Family experiences with pediatric antiretroviral therapy: responsibilities, barriers, and strategies for remembering medications.

HIV Center for Clinical and Behavioral Studies, New York State Psychiatric Institute and Columbia University of the City of New York, New York, New York, USA.
AIDS patient care and STDs (Impact Factor: 3.58). 08/2008; 22(8):637-47. DOI: 10.1089/apc.2007.0110
Source: PubMed

ABSTRACT This study examines the relationship between adherence to pediatric HIV regimens and three family experience factors: (1) regimen responsibility; (2) barriers to adherence; and (3) strategies for remembering to give medications. Caregivers of 127 children ages 2-15 years in the PACTS-HOPE multisite study were interviewed. Seventy-six percent of caregivers reported that their children were adherent (taking > or = 90% of prescribed doses within the prior 6 months). Most caregivers reported taking primary responsibility for medication-related activities (72%-95% across activities); caregivers with primary responsibility for calling to obtain refills (95%) were more likely to have adherent children. More than half of caregivers reported experiencing one or more adherence barriers (59%).
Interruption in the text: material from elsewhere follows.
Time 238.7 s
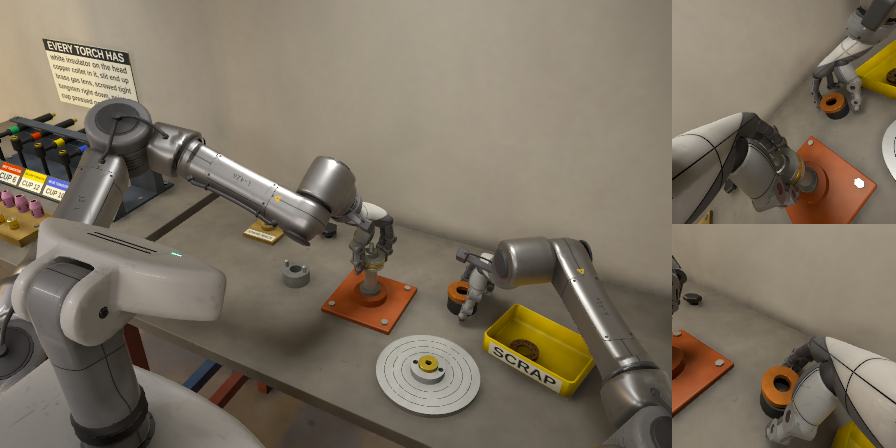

Caregivers who reported more barriers were also more likely to report having non-adherent children. Individual barriers associated with nonadherence included forgetting, changes in routine, being too busy, and child refusal. Most reported using one or more memory strategies (86%). Strategy use was not associated with adherence. Using more strategies was associated with a greater likelihood of reporting that forgetting was a barrier. For some families with adherence-related organizational or motivational difficulties, using numerous memory strategies may be insufficient for mastering adherence. More intensive interventions, such as home-based nurse-administered dosing, may be necessary.